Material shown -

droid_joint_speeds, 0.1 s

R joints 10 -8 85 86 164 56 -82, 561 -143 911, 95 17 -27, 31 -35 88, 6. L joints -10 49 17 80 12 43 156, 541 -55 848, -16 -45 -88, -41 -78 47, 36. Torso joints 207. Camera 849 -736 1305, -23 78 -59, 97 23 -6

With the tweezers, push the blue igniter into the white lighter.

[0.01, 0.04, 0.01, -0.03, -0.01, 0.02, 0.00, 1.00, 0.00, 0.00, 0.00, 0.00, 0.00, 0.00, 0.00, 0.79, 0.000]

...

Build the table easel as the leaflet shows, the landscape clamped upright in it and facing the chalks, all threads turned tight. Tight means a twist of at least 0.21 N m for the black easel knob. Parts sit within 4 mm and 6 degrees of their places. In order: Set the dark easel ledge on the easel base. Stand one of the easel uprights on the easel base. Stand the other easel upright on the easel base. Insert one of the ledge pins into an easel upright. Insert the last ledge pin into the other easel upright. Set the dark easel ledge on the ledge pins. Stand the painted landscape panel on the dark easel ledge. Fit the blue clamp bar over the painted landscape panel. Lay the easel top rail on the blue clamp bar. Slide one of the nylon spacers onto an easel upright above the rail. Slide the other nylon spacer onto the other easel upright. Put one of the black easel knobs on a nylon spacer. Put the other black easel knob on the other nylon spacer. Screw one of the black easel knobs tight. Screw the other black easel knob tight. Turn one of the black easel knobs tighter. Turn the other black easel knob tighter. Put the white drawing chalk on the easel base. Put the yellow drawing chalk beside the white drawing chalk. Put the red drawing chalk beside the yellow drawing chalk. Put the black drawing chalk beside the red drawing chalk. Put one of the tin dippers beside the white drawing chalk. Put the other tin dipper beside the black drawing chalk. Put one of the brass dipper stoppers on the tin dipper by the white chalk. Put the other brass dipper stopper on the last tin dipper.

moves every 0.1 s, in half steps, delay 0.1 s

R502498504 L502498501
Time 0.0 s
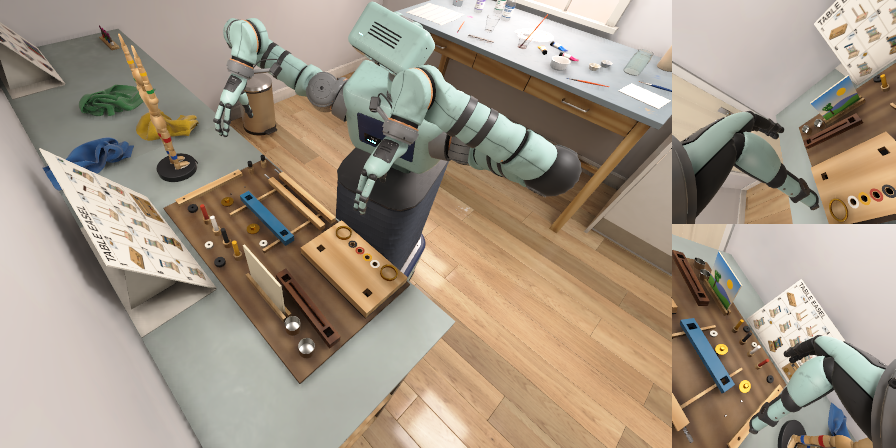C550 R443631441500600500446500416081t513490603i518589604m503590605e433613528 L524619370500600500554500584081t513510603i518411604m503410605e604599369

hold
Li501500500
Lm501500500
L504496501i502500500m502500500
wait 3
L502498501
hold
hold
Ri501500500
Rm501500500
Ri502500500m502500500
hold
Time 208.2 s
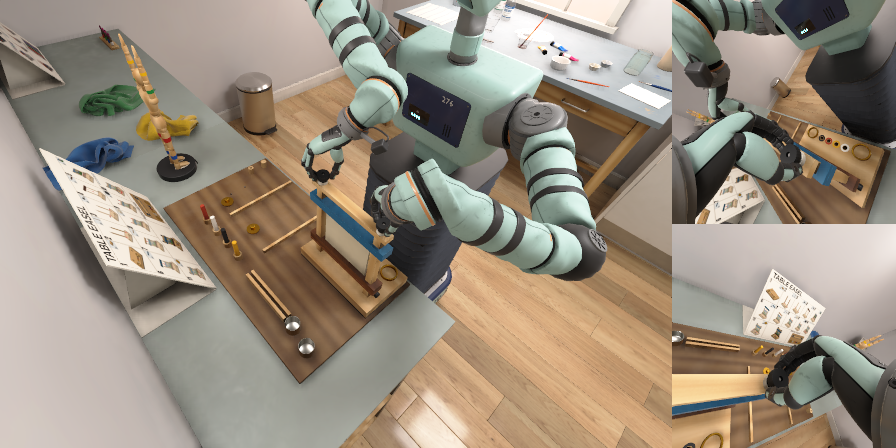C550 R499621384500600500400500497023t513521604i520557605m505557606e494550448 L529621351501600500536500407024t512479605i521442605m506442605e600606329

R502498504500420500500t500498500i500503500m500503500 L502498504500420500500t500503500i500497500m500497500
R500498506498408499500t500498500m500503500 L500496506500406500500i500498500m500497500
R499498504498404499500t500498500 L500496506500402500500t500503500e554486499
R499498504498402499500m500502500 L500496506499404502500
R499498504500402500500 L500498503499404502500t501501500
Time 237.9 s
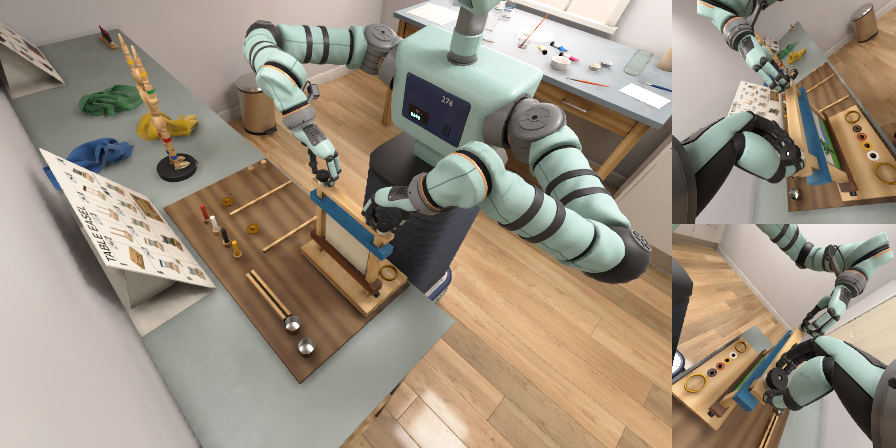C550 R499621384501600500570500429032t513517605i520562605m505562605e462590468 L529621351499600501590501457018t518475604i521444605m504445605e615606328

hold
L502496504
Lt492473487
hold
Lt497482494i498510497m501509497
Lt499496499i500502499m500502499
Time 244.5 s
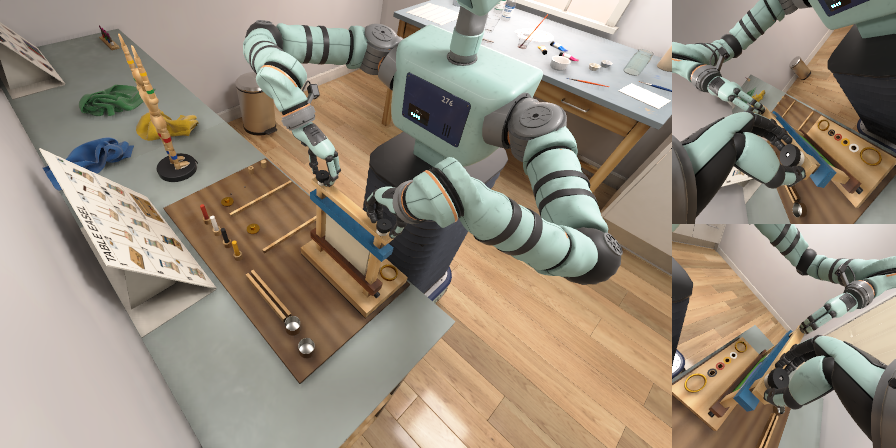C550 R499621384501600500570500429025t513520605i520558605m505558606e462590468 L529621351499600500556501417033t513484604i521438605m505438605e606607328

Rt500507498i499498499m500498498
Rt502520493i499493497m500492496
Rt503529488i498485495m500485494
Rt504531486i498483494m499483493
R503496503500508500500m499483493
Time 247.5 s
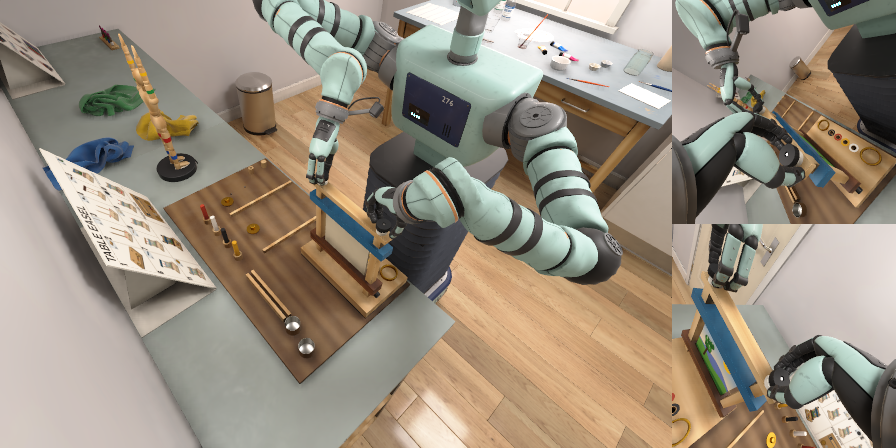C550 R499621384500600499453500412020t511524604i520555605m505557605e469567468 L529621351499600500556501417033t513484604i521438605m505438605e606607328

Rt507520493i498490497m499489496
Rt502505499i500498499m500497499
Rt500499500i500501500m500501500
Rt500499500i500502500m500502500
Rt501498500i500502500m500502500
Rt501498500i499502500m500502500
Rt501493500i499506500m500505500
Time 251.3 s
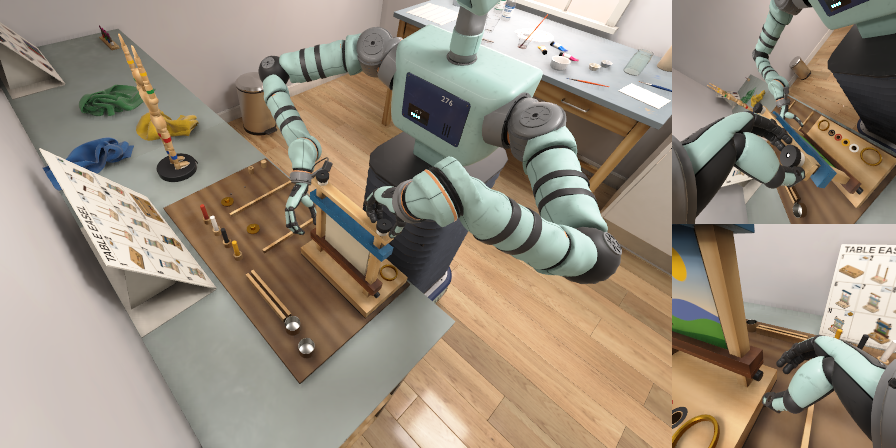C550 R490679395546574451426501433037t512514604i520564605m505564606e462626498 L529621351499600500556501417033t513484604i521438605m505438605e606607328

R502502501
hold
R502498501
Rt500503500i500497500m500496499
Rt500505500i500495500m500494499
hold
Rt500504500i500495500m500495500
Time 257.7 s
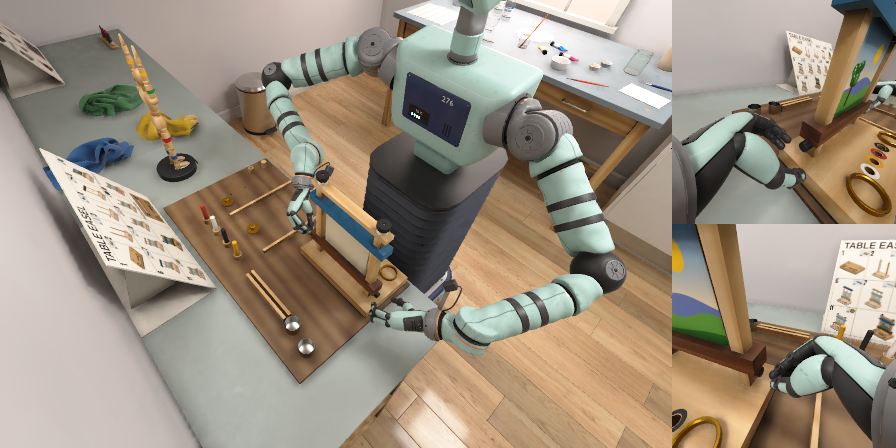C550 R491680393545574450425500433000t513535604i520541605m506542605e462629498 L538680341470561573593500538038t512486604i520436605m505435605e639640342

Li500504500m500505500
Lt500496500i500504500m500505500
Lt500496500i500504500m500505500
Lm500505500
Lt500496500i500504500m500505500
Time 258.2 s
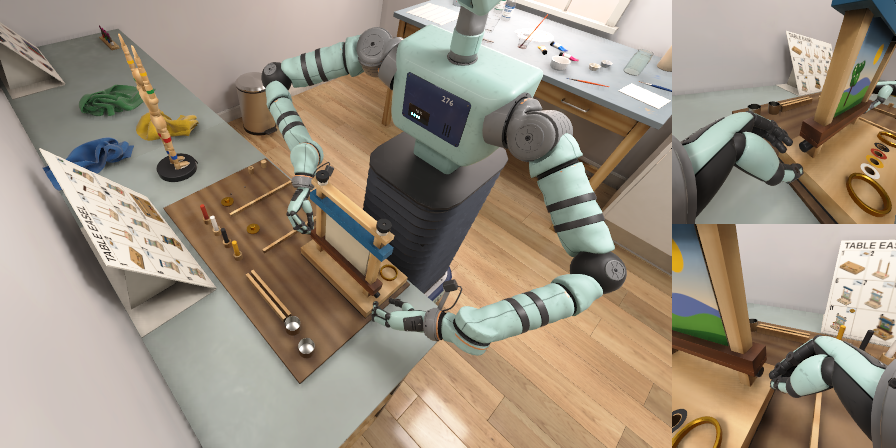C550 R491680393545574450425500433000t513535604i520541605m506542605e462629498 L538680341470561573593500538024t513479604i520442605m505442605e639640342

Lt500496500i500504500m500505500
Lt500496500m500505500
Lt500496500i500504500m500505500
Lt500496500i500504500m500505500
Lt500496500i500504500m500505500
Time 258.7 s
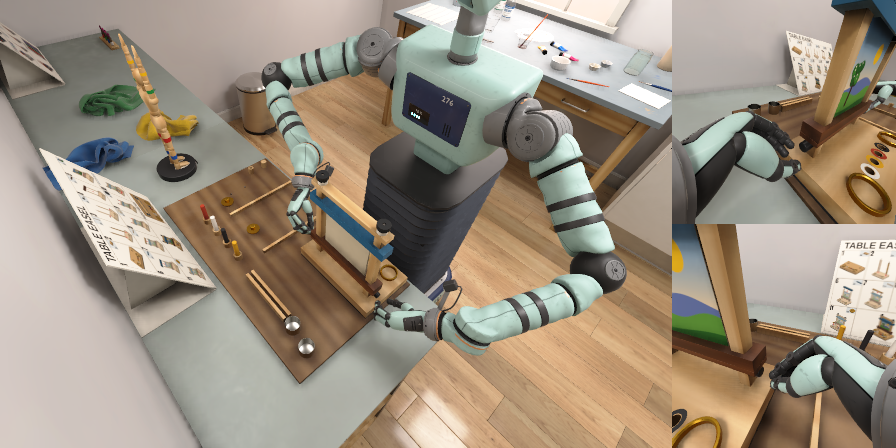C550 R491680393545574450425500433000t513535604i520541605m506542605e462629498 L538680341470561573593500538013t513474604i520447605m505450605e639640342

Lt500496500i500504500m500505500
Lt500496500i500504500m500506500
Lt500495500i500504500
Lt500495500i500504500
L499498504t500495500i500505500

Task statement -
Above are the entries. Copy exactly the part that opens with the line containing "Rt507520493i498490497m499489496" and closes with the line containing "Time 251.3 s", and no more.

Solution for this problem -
Rt507520493i498490497m499489496
Rt502505499i500498499m500497499
Rt500499500i500501500m500501500
Rt500499500i500502500m500502500
Rt501498500i500502500m500502500
Rt501498500i499502500m500502500
Rt501493500i499506500m500505500
Time 251.3 s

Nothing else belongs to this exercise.